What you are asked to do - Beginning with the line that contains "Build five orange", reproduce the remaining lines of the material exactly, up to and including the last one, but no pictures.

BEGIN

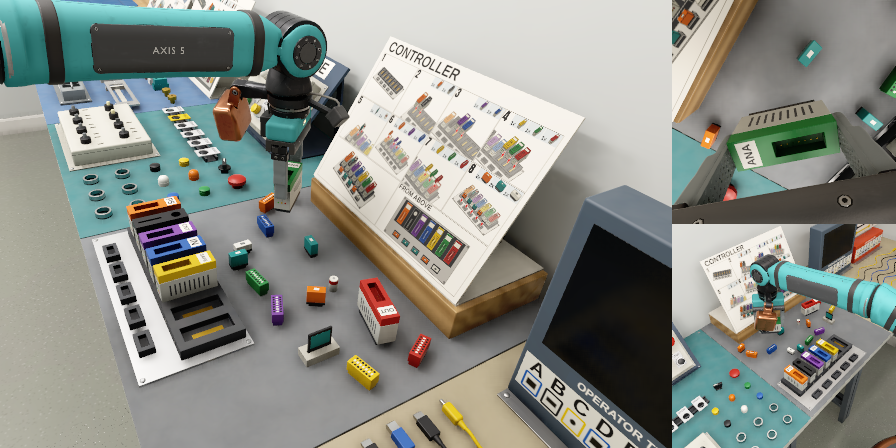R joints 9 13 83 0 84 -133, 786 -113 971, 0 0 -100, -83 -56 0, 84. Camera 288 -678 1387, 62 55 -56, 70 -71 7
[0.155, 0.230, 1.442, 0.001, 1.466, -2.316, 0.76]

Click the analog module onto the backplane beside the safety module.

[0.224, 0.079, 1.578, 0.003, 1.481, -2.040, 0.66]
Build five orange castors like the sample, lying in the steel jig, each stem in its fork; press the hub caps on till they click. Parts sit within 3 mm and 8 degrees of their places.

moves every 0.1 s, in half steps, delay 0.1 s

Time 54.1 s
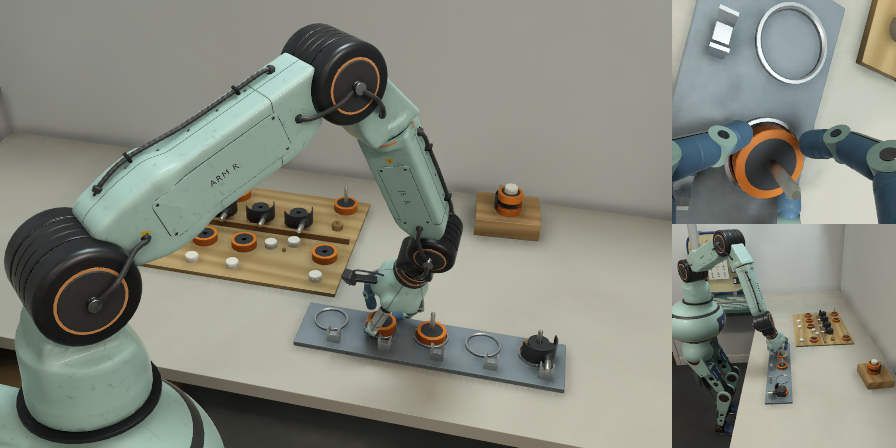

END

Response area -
Build five orange castors like the sample, lying in the steel jig, each stem in its fork; press the hub caps on till they click. Parts sit within 3 mm and 8 degrees of their places.

moves every 0.1 s, in half steps, delay 0.1 s

Time 54.1 s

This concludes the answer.